Елена закрыла глаза. Как ей всё надоело! В страхе идти по улицам любимого города, в страхе ложиться спать, просыпаться, слушать несколько противоположных политических лагерей и понимать, что уже не испытываешь симпатии ни к одному. Её держала только любовь к Алексею, иначе она давно бы уже уехала. Куда – не важно, лишь бы унять тоскливое скрежетание в груди. То, что начиналось как романтическая сказка о всеобщем счастье, вылилось в затяжные политические демонстрации, стычки и убийства. И Елена в страхе чувствовала, что это ещё не конец. «А вдруг будет война? Не на границе, а здесь, сейчас?!» Эти мысли заставляли пальцы цепенеть. Война забирает жизни дорогих людей, перепахивает судьбы, ломает счастье. Алексей хотел борьбы и войны, хотел расчистить путь свету и прогрессу, мстя заодно всем дворянам, хоть и сам был плоть от плоти этой касты. Но он был мужчиной, это было у него в крови. А она хотела только покоя и уверенности, что её сын вырастет.

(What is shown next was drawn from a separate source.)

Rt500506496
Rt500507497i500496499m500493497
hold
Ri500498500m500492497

Елена боялась оставаться в квартире одна с маленьким ребёнком, но Алексей не соглашался взять их с собой, это было слишком опасно. Он злился и ходил из стороны в сторону, безуспешно пытаясь доказать, что ей не место в гуще событий.
– Ты же не сможешь обороняться, тут навыки игры на фортепьяно и языки тебе не помогут! Это опасно, – запальчиво говорил он, размахивая руками.
Под утро Елену сморил сон. Когда она проснулась, Алексей ушёл. Без него Елена не двинулась бы с места, слишком разыгралось её воображение, представляя грабежи и преступления, чинимые оппозиционерами. Такое уже было в июле, но тогда она гостила у Елизаветы и почти не опасалась. Она училась не бояться, живя на политическом вулкане, но сегодня всё выглядело слишком правдоподобно, слишком театрально. А театр порой реальнее истинной стороны жизни.
К вечеру, когда горничная закончила работу и, встретившись с Еленой тревожным взглядом, хрипло попрощалась, Елена не выдержала, быстро собралась, спрятав в одежду несколько драгоценных вещей (она переживала, что, вернувшись домой, застанет его осквернённым), схватила в охапку сонного Павла и выскочила на улицу, по пути чуть не потеряв ключи. На столе она оставила записку, надеясь, что Алексей прочтёт её.
Она мчалась по опустевшим городским улицам и чувствовала, как за ней бежит батальон разъярённых солдат. Оборачиваясь, она видела только старика или заблудившегося ребёнка. Павел недовольно всхлипывал, но матери сейчас было не до него. Редкие одиночные выстрелы леденили пальцы, и Елена чувствовала, как скребётся сердце, просясь в безопасность. Глаза через тёмную пелену видели только узкую дорогу, по которой должны были сбивчиво стучать каблуки.
Небольшие отряды большевиков уже с утра заняли все ключевые объекты города, не вызвав при этом почти никакого протеста. Временное правительство защищали женский батальон, юнкера и недовольные казаки. Никто не способен был остановить большевистский ураган, если бы он налетел на неё. Но, видимо, маленькая дворянка с барчуком на руках никого не интересовала, так что до тёти она добралась благополучно, забыв даже поплакать в безопасности.